Since 2022, the city was committed for $1.5 million in state and U.S. Department of Energy grants to install the heat pumps with a plan to outfit between 130 to 150 homes in two years.
Between funding received from the New Mexico Legislature and some leftover federal funds and vouchers, the program has about $700,000, Hernandez said, nearly half of what the city had secured initially.
“Now that all of this happened, it just means we have to reduce the initial amounts of home we anticipated to serve,” Hernandez said. “Quite honestly, we’re limping a lot at this point.”
The cooling program is only becoming more urgent as increasing heat threatens Las Cruces residents’ health.
“It’s a life threat for people experiencing high temperatures in their homes, with no other options for cooling,” she said.
In 2020, Las Cruces mapped the urban heat island effect by measuring the heat-trapping power of concrete and asphalt and the cooling impact of shaded green spaces.
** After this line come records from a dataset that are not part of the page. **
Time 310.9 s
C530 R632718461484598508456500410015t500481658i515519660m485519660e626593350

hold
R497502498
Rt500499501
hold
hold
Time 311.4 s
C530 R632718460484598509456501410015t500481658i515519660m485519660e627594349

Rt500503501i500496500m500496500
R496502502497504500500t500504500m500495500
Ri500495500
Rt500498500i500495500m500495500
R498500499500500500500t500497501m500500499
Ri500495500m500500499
Las Cruces found the effect made low-income neighborhoods as much as 14 degrees hotter than higher-income neighborhoods, making it feel like 112 degrees when the air temperature measured 107 degrees.
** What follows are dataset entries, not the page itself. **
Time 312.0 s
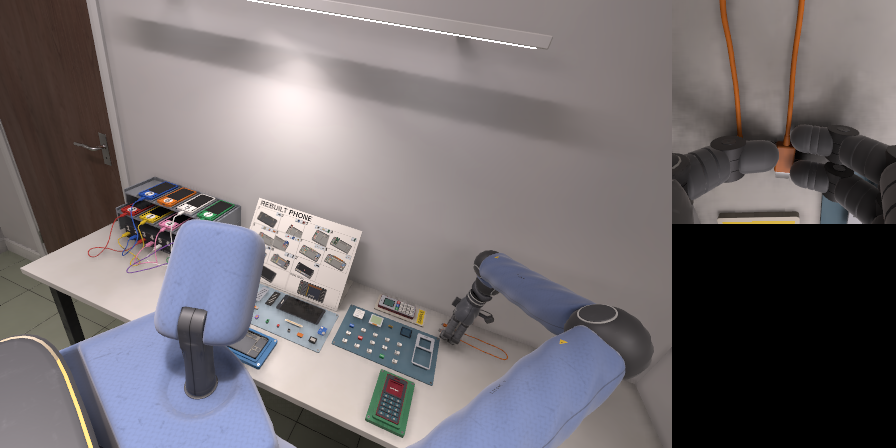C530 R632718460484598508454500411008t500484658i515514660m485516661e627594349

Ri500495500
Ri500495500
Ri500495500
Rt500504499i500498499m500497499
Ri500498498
These neighborhoods include some of the city’s oldest homes with many low-income families or seniors.
“You have a very sensitive population residing in these homes that have to deal with almost three months straight of triple-degree weather,” Hernandez said. “If you’re lucky, a swamp cooler in triple-degree weather and humidity will cool your house to about 90 degrees, which, after several consecutive days, is really detrimental to your health.”
Based on those findings, the city developed a plan to bring cooling into low-income neighborhoods by installing all-electric heat pumps. Despite the name, the heat pump also offers efficient cooling of outside or underground air. Heat pumps work in more conditions than swamp coolers and may be cheaper than air conditioning over time, Hernandez said, noting incentives for such pumps through both the federal Inflation Reduction Act and state programs.
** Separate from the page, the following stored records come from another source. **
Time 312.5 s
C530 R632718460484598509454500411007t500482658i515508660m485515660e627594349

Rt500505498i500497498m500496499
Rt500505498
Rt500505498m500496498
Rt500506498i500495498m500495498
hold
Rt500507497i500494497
In January, when about to sign one grant contract for $400,000, the city received an email from the grant contractors that said “The DOE team has asked us to reschedule all sessions for the rest of the month,” and which canceled all meetings booked into April.
A second DOE grant, which Las Cruces first won in 2022, and was anticipating securing another $400,000 from in March, was “postponed,” according to an email from the National Renewable Energy Laboratory.
Hernandez said federal agencies have told the city the funding is under review, but has no answers for a timeline or if funding opportunities will be restored.
“Our office of Sustainability has — I don’t want to say lost — but is being ghosted on the money that has been awarded,” Hernandez said.
Source NM emailed requests for comment on Wednesday to the U.S. Department of Energy, but had not received a response by publication time.
The city is committing to selecting 30 pilot homes in the first year, and anticipates adding another 40 in the second year, much smaller than the initial scope. Hernandez said she’s seeking additional funding from outside grant sources, but doesn’t know if the program can continue beyond the first two years.
“I don’t know if there will be a third and fourth year,” she said. “And if there is, the amounts the residents will have to pay out of pocket will be much more substantial than we ever wanted, because we don’t have the money to help any more.”